EL COMBATE SUPREMO
Javier
Martín-Domínguez
La
tensión está a punto de estallar sobre un circulo de arena festoneado con sal
purificadora. Dos enormes masas de músculos, grasa y huesos, que suman mas de
trescientos kilos, se miran con anhelante fiereza. Se han calibrado durante
unos minutos y ahora, por fin, cero en el reloj, chocan frontalmente. Ya no hay tregua.
La
puesta en escena del sumo es exquisitamente grotesca. Para este combate
aparatoso pero limpio, los luchadores, de impresionante volumen y engañosa
apariencia fofa, solo van cubiertos por un reducido braguero adornado con unos
colgantes. Un moño trenzado a la usanza japonesa del siglo dieciocho remata
elegantemente las cabezas de estos dos hombres que se envisten con toda su
fuerza y pericia para tumbar al contrario, para expulsarlo de este frágil ruedo
donde los titanes del Japón llevan dos mil años dispuntandose la
victoria, el dinero y la gloria.
Los
puñetazos, arañazos y mordeduras entre luchadores están prohibidos. Esta
absolutamente penado tirar del
pelo o tocar las partes intimas del contrario. Pero si valen los manotazos, las
bofetadas y otras setenta técnicas de combate registradas. El buen luchador de
sumo debe demostrar un gran
equilibrio, ser ágil y flexible, amén de conseguir un centro de gravedad lo mas
bajo posible para no ser desplazado de inmediato fuera del ring. De ahí que el
proceso de engorde al que son sometidos los luchadores deba procurar un difícil
equilibrio entre el aumento de masa corporal y el desarrollo de una efectiva
capacidad muscular.
En el tira y afloja del combate, la piel
carnosa de los esforzados luchadores voltea en el aire como una masa
gelatinosa. Si cualquier parte del cuerpo toca la arena, con excepción de las
plantas de los pies, la derrota se habrá consumado
. Se empujan
con la fe de una fuerza centrífuga que quisiera romper el circulo. Apenas ha
corrido el reloj y la caída hacia atrás del mas orondo de los luchadores no se
ha hecho esperar mas. El meteorito humano se precipita encima de los osados
espectadores que acuden en primera
fila a los combates de la Copa del Emperador.
Entre
el choque, los manotazos, las agarradas de braguero, la presión certera y la
caída del derrotado apenas han pasado diez segundos. Es la abultada brevedad
del sumo, el
combate supremo de Japón. Oficialmente no es un deporte, sino una habilidad, un
arte. La fiesta nacional japonesa, en la que sus protagonistas terminarán sus
días de gloria cortandose la coleta sobre el redondel de arena.
El
ganador ha sido, una vez mas, Takanohana. El héroe del momento. Su maestría,
prestigio y popularidad se emparejan aquí con las de un gran matador. Tiene 24
años. Mide un metro ochenta y seis. Pesa ciento cuarenta y cinco kilos. No
tiene rival. El mas
codiciado de los trofeos, la Copa del Emperador, está por cuarta vez al alcance de sus manos. Situado en el
vértice de la pirámide de la estratificada clasificación de los luchadores de
sumo, se le conoce por el titulo máximo de yokosuna. Un rango alcanzado
laboriosamente y que retendrá hasta su jubilación. Para él son los grandes
honores y las altas sumas de dinero barajadas en este espectáculo, que solo va
a la zaga del béisbol en cuanto a espectadores y transmisiones televisadas.

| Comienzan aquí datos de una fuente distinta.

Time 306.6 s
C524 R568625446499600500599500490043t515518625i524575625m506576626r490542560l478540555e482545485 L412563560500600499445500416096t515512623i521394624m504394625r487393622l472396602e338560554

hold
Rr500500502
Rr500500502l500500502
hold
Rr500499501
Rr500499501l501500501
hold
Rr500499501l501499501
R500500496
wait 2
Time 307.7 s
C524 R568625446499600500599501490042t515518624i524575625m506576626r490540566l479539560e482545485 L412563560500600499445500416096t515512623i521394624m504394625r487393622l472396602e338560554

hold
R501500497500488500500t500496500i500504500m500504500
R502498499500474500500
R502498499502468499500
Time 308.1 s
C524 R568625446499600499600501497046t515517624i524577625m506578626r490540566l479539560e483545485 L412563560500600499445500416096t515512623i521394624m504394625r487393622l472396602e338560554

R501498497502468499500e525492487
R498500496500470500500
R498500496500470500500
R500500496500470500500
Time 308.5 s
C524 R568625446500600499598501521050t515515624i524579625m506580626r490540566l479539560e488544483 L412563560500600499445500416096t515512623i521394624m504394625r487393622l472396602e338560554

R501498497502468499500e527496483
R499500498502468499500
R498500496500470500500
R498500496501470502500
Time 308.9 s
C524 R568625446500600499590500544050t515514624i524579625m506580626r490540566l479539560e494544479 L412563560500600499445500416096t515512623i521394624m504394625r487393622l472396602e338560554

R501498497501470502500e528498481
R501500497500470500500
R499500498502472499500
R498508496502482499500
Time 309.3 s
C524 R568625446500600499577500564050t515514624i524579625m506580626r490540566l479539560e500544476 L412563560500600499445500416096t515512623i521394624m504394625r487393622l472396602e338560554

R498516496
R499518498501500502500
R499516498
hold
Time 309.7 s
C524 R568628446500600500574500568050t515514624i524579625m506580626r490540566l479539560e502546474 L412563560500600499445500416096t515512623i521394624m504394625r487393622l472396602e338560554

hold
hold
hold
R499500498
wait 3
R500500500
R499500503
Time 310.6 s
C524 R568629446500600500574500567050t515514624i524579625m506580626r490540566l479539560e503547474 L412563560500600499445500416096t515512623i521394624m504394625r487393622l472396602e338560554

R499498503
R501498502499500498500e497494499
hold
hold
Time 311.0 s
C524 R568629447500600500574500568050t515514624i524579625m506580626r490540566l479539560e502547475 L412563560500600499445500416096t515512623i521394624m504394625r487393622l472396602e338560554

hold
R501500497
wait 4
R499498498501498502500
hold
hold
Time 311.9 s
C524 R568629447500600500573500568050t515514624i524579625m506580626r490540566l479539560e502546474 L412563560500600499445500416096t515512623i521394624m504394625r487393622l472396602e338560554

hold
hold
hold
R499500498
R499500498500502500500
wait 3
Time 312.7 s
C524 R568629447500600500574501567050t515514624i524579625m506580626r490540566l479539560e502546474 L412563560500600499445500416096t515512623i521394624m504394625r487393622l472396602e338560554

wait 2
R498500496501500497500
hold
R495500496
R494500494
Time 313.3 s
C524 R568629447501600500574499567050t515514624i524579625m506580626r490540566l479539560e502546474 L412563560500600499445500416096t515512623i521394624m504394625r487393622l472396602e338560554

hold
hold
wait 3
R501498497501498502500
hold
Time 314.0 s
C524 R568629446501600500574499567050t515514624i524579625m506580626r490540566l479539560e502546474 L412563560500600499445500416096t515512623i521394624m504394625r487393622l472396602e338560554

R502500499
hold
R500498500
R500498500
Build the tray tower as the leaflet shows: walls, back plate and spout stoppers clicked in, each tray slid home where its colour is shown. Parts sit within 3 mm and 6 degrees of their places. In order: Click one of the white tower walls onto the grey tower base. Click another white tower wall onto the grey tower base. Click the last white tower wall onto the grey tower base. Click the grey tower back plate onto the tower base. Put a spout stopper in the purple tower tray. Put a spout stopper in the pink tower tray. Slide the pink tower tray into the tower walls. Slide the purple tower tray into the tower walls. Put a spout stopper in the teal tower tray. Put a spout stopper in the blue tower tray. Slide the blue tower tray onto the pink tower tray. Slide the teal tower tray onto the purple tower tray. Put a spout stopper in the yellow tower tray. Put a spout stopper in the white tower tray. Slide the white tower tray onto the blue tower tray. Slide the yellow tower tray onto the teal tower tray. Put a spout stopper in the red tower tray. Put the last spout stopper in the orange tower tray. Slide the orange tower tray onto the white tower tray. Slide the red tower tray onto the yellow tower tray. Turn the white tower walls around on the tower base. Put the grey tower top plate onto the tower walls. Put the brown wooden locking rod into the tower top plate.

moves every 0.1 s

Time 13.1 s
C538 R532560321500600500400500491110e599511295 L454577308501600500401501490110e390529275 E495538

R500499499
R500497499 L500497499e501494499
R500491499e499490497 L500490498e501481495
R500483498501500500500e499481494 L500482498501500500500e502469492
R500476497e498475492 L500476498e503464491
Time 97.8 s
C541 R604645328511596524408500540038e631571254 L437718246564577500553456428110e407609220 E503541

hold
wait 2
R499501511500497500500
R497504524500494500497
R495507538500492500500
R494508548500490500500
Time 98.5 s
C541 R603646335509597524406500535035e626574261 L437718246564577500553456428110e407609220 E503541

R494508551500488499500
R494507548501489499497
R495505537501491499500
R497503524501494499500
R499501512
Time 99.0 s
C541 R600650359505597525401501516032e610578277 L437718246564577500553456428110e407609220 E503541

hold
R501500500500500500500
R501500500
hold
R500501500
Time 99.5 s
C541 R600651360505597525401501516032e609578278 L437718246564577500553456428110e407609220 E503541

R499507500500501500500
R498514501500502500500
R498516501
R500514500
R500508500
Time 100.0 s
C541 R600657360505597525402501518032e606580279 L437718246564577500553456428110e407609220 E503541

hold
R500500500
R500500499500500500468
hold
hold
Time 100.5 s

¿Cuanto gana?. Responde que no lo sabe, que todo se lo entrega a la mujer del
jefe de su heya, la “cuadra” donde
vive y entrena con sus colegas. En esta caso, el jefe- que siempre es un
antiguo luchador -y la jefa- la única mujer que vive en el lugar -son ademas sus
padres. Todo queda en la casa de esta estirpe de luchadores, que tiene
dominado el sumo actual.
Con
apenas quince años, algunos niños japoneses que destacan por su bravuconería,
aquellos que hacen imposible la vida a sus compañeros de colegio gracias a su
fuerza bruta y su abultada dimensión, pueden correr la suerte de convertirse en
alevines del sumo. En medio centenar de casa-escuelas repartidas por el
archipiélago, los bravucones son apartados para cultivar su peso y su músculo.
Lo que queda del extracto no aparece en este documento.